If the Distance value begins with fast and CacheSize is too large or is "maximal", then the software might attempt to allocate a Gram matrix that exceeds the available memory. In this case, the software issues an error.

Change CacheSize using dot notation: mdl.CacheSize = 1e4.

Data Types: single | double | char | string

`Distance` — Distance metric
`"cityblock"` | `"chebychev"` | `"correlation"` | `"cosine"` | `"euclidean"` | `"hamming"` | function handle | ...

Distance metric, specified as a valid distance metric name or function handle. The allowable distance metric names depend on the neighbor-searcher method (see NSMethod).

`NSMethod` Value	Distance Metric Names
`"exhaustive"`	Any distance metric of `ExhaustiveSearcher`
`"kdtree"`	`"cityblock"`, `"chebychev"`, `"euclidean"`, or `"minkowski"`

This table includes valid distance metrics of ExhaustiveSearcher.

Distance Metric Names	Description
`"cityblock"`	City block distance.
`"chebychev"`	Chebychev distance (maximum coordinate difference).
`"correlation"`	One minus the sample linear correlation between observations (treated as sequences of values).
`"cosine"`	One minus the cosine of the included angle between observations (treated as vectors).
`"euclidean"`	Euclidean distance.
`"fasteuclidean"` (since R2025a)	Euclidean distance computed by using an alternative algorithm that saves time when the number of predictors is at least 10. In some cases, this faster algorithm can reduce accuracy. Algorithms starting with `fast` do not support sparse data. For details, see Fast Euclidean Distance Algorithm.
`"fastseuclidean"` (since R2025a)	Standardized Euclidean distance computed by using an alternative algorithm that saves time when the number of predictors is at least 10. In some cases, this faster algorithm can reduce accuracy. Algorithms starting with `fast` do not support sparse data. For details, see Fast Euclidean Distance Algorithm.
`"hamming"`	Hamming distance, percentage of coordinates that differ.
`"jaccard"`	One minus the Jaccard coefficient, the percentage of nonzero coordinates that differ.
`"mahalanobis"`	Mahalanobis distance, computed using a positive definite covariance matrix `C` (see `DistParameter`).
`"minkowski"`	Minkowski distance, computed using a specified exponent (see `DistParameter`).
`"seuclidean"`	Standardized Euclidean distance. Each coordinate difference between `X` and a query point is scaled, meaning divided by a scale value `S` (see `DistParameter`).
`"spearman"`	One minus the sample Spearman's rank correlation between observations (treated as sequences of values).
`@distfun`	Distance function handle. `distfun` has the form function D2 = distfun(ZI,ZJ) % calculation of distance ... where `ZI` is a `1`-by-`N` vector containing one row of `X` or `Y`. `ZJ` is an `M2`-by-`N` matrix containing multiple rows of `X` or `Y`. `D2` is an `M2`-by-`1` vector of distances, and `D2(k)` is the distance between observations `ZI` and `ZJ(k,:)`.

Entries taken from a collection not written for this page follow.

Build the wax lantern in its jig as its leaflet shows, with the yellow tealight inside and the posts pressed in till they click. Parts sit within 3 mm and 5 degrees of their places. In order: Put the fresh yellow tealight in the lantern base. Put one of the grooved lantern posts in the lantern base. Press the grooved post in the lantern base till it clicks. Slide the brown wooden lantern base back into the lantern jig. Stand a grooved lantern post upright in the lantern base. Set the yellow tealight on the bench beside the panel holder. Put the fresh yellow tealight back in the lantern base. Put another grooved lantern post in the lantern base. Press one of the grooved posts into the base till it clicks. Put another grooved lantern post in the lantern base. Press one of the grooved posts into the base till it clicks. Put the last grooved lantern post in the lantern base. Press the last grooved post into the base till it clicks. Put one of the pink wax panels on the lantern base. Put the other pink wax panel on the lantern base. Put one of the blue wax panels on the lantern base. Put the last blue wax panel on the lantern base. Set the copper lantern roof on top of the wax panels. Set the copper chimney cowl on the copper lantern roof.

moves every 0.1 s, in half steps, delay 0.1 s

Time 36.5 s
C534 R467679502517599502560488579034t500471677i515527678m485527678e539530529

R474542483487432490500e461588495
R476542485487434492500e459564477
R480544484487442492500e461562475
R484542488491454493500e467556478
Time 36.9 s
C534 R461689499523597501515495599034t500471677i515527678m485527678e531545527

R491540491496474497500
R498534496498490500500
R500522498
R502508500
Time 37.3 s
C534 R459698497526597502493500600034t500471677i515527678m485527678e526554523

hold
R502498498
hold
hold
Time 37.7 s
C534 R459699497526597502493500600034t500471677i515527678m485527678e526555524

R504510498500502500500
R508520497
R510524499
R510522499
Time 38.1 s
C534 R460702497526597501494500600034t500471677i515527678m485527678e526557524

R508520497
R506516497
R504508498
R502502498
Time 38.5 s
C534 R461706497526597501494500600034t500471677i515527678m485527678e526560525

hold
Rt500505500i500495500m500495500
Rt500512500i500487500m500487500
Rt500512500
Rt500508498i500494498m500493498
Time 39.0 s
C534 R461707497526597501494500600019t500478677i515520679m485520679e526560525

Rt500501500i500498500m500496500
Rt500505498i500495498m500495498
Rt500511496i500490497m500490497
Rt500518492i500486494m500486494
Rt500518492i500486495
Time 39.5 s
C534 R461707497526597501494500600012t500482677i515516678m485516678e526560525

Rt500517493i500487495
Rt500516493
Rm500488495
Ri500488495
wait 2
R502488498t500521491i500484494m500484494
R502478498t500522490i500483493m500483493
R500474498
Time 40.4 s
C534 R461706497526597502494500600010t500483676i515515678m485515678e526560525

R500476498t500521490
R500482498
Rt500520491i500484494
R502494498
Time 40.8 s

Change Distance using dot notation: mdl.Distance = newDistance.

If NSMethod is "kdtree", you can use dot notation to change Distance only for the metrics "cityblock", "chebychev", "euclidean", and "minkowski".

For more information, see Distance Metrics.

Data Types: char | string | function_handle

`DistanceWeight` — Distance weighting function
`"equal"` | `"inverse"` | `"squaredinverse"` | function handle

Distance weighting function, specified as one of the values in this table.

Value	Description
`"equal"`	No weighting
`"inverse"`	Weight is 1/distance
`"squaredinverse"`	Weight is 1/distance²
`@fcn`	`fcn` is a function that accepts a matrix of nonnegative distances and returns a matrix of the same size containing nonnegative distance weights. For example, `"squaredinverse"` is equivalent to `@(d)d.^(–2)`.

Change DistanceWeight using dot notation: mdl.DistanceWeight = newDistanceWeight.

Data Types: char | function_handle

`DistParameter` — Parameter for distance metric
positive definite covariance matrix | positive scalar | vector of positive scale values

Parameter for the distance metric, specified as one of the values described in this table.

Distance Metric	Parameter
`"mahalanobis"`	Positive definite covariance matrix `C`
`"minkowski"`	Minkowski distance exponent, a positive scalar
`"seuclidean"`	Vector of positive scale values with length equal to the number of columns of `X`

For any other distance metric, the value of DistParameter must be [].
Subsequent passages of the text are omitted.